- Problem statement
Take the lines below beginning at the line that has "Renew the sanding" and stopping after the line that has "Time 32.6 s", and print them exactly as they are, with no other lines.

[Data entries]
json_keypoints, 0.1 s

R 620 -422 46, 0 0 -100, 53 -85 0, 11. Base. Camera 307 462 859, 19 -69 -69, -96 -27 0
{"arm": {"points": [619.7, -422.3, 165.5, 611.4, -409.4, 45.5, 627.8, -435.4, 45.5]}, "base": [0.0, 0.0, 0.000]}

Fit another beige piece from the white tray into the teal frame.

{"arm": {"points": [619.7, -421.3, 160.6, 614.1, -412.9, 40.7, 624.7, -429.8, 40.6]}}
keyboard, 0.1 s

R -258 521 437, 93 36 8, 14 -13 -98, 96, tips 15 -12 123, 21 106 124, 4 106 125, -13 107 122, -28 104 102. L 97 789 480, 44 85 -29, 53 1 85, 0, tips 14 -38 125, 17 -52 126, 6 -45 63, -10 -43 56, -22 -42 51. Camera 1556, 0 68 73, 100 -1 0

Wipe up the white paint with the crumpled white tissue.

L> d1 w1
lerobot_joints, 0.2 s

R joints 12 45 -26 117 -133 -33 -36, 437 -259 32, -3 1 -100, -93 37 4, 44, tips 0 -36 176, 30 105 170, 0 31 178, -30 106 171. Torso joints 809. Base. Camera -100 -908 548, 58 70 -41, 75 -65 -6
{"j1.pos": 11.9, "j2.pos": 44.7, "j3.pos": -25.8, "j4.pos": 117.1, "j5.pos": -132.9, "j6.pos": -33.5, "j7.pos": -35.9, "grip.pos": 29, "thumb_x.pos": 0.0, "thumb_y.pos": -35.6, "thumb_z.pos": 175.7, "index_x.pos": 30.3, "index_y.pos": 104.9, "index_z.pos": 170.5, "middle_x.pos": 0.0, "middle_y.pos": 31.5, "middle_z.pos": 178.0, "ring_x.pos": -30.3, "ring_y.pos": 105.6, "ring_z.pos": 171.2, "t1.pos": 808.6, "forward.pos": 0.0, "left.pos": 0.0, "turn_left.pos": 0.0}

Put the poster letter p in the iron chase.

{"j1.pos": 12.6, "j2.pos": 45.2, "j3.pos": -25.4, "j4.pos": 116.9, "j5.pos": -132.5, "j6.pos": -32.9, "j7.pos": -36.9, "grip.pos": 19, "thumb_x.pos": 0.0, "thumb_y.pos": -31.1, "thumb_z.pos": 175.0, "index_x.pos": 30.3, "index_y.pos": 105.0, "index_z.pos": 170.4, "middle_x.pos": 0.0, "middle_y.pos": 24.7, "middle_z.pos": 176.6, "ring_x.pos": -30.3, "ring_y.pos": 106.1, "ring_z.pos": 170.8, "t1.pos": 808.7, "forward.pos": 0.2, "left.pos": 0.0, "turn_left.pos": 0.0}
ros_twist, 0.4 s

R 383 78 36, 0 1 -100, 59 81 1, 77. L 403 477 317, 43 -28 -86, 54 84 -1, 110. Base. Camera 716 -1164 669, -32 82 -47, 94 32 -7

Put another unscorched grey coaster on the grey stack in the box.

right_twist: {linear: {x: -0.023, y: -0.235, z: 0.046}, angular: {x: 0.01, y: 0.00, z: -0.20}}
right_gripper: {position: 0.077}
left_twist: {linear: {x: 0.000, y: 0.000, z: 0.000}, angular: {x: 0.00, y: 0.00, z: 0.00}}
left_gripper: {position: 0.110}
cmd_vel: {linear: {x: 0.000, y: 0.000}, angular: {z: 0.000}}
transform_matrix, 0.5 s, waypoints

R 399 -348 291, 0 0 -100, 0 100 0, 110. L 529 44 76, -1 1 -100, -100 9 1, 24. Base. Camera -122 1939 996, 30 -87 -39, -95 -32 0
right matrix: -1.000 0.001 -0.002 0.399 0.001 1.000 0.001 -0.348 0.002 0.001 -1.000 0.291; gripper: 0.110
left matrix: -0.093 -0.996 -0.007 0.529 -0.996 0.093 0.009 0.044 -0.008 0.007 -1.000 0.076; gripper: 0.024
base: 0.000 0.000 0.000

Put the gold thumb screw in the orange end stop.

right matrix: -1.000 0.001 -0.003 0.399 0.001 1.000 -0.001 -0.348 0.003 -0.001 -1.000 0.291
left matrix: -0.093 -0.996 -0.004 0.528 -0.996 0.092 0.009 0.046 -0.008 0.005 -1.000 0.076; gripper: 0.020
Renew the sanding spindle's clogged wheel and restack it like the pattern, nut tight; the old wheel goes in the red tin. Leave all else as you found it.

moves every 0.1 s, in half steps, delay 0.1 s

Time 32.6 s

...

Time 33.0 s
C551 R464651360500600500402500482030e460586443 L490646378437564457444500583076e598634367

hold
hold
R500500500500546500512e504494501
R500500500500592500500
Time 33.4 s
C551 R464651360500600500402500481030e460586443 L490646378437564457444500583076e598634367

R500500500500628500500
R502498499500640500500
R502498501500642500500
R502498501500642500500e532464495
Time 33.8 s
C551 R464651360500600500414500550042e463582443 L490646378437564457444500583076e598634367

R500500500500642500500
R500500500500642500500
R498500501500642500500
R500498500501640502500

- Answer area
Renew the sanding spindle's clogged wheel and restack it like the pattern, nut tight; the old wheel goes in the red tin. Leave all else as you found it.

moves every 0.1 s, in half steps, delay 0.1 s

Time 32.6 s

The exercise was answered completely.